Marksizm üç bileşenden oluşan eksiksiz bir bilimsel teorik sistemdir: diyalektik ve tarihsel materyalizm, ekonomi politik ve bilimsel sosyalizm. Prof. Xi Juzai ”Sosyalizm Okullarının Tarihi” kitabında dünyada halen var olan 25 sosyalist akımdan bahseder. Bilimsel Sosyalizm bu akımlardan yalnızca biridir. Örneğin Türkiye’de etkili olan Bütünselci (total) sosyalizm akımı ve demokratik sosyalizm akımı ve devletçi ulusal sosyalizm bunlardan bazılarıdır.
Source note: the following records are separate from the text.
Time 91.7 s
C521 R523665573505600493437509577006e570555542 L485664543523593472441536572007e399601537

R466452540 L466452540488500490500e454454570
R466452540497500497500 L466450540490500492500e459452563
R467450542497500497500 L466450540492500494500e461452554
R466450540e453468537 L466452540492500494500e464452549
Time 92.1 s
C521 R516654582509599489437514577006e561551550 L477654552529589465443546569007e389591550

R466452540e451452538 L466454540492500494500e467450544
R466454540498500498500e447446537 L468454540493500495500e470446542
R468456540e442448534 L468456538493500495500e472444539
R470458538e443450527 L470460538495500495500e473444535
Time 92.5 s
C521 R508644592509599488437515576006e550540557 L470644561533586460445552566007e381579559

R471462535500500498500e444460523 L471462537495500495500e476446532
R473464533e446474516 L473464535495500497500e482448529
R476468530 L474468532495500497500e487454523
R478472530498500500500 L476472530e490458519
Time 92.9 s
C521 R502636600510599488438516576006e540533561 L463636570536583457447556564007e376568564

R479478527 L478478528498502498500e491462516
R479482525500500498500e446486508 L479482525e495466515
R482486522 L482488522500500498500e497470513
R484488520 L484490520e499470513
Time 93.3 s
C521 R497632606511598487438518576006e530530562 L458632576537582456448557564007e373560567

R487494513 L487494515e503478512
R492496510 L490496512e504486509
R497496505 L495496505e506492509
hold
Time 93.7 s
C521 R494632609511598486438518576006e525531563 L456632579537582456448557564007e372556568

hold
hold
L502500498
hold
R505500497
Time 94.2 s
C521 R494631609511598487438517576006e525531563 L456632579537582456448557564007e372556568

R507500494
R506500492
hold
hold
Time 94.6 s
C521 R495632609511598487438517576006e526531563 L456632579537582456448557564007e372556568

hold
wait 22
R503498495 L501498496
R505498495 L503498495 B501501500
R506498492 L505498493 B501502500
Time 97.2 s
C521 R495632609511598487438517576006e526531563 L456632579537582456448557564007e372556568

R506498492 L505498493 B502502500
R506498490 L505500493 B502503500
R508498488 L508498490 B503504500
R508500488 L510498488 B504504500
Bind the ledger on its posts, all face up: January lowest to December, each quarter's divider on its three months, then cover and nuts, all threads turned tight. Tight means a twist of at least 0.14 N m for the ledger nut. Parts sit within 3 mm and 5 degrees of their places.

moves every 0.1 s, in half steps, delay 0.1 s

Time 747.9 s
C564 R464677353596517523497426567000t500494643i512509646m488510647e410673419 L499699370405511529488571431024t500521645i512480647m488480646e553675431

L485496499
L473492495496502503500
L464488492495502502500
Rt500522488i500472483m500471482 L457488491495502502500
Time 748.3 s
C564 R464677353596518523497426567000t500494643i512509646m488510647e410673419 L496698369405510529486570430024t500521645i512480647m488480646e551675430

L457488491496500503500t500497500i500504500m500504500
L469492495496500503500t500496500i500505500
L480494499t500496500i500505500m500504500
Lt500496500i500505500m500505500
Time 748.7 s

Bilimsel sosyalizm, Marksist felsefenin ve Marksist ekonomi politiğin yuvası ve dayanağıdır ve Marksizmin özüdür. Farklı ülkelerden komünistlerin kendi ülkelerinin koşullarını ve bu koşulların tarihsel gelişimlerini dikkate alarak ”Marksizmi yerelleştirmeleri” ise kaçınılmaz bir ihtiyaçtır.
Praçanda Yolu ise Marksizmin Nepal’in koşullarına uygulanması sonucunda ortaya çıkan ve Nepal’de demokratik devrimin derinleştirilmesine ve sosyalizme giden yolu aydınlatan teorilerin bir toplamı olarak tanımlanabilir.
Mao Zedong ve Deng Xiaopping bu konuya sıklıkla değinirler, Deng’e göre: “Marks hayattayken gelecekte ortaya çıkabilecek bütün problemleri görememişti, dolayısyla bütün bu problemleri çözememişti. Rusyadaki problemler sadece Lenin tarafından çözülebilirdi, aynı şekilde Çin’deki problemler sadece Çin halkı tarafından çözülebilir.’’[1]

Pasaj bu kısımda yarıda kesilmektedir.